Our students are not the only one’s who learn from the system. With the vast amount of actionable data that gets tracked, from time spent on an assignment to assessment metrics, our academic and instructional design teams can collaborate to make informed decisions when it comes to everything from working with subject matter experts hired to curate learning material to mapping entire program curricula. Faculty have data dashboards that provide a snapshot of individual and class-wide performance, empowering them to tailor interventions and feedback at a level of scale and specificity not otherwise obtainable.

Academic advising interventions are also based on actionable data. Through a series of early alert reports, data is gathered from Jenzabar, PowerFAIDS (student information systems), Canvas (learning management system), and the Civitas’ Illume Dashboard (dashboard of powerful predictors of success), among other sources, allowing the advising team to be proactive and intentional in their outreach. Data points on student performance such as grades less than 70 or a missed assignment are critical to a student’s success in an accelerated, six-week course.

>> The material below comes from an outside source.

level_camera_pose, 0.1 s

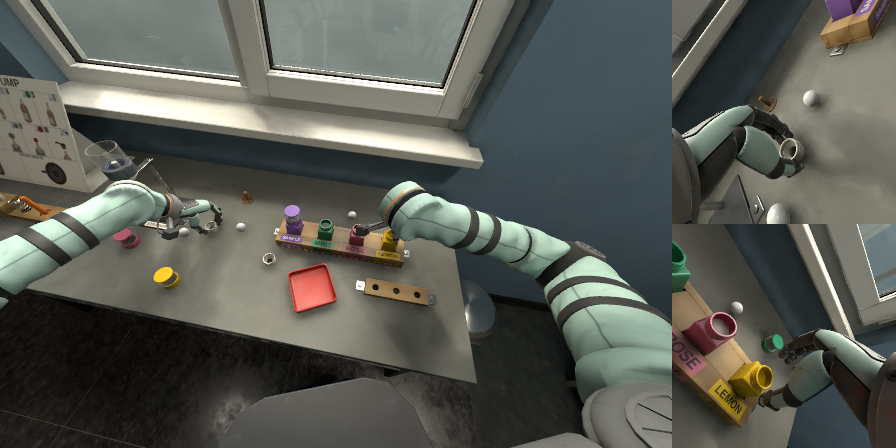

When the advising team is alerted to issues of this nature on a consistent basis, they are able to reach out to the students to provide appropriate support.

Data collection on students begins prior to their matriculation and continues on post-graduation. Data provides valuable information to support the success of an online learner, and to allow the institution to be proactive. Attendees will learn how to use powerful predictors to identify at-risk students and identify the most appropriate intervention. Administrators, academic technology support staff, and faculty can come away from this presentation with models for implementing and using adaptive technologies into online classroom. Attendees will also have a set of approaches for leveraging different types of data in service of improving the student learning experience.

Together, the attendees of this workshop will be presented with a student profile and will follow the student lifecycle of a non-traditional, online learner. Using data provided by the presenters, the attendees will make decisions on appropriate interventions and outreach. They will get to experience how Bay Path University leverages data to promote student success. We will also share some of the triumphs and tribulations we have experienced through the process of transitioning to a fully data-driven model. In addition to making informed intervention decisions, the attendees will also be presented with data from the KnowledgePath platform and will be asked to consider this data and make suggestions for potential course redesign.

This experience will allow participants to interact with different data sets and explore ways to make sense of the data and use it to support their practices. After their exploration, the presenters will share their own practices used with the attendees and will continue the discussion.

 

 

References

Angelino, L., Williams, F., Natvig, D. (2007). Strategies to Engage Online Students and Reduce 
     Attrition Rates. The Journal of Educators Online, 4(2).

Calvin, J., & Freeburg, B. W. (2010). Exploring adult learners' perceptions of technology
     competence and retention in web-based courses. Quarterly Review of Distance Education, 11(2), 63-72.

Dare, L. A., and Zapata, L. and Thomas, A.G. (2005). Assessing the needs of distance learners: A student affairs perspective.
     New Directions for Student Services, 112, 39-53.

Jordan, L. (2009). Transforming the Student Experience at a Distance: Designing for
    collaborative online learning. Engineering Education, 4(2), 25-36.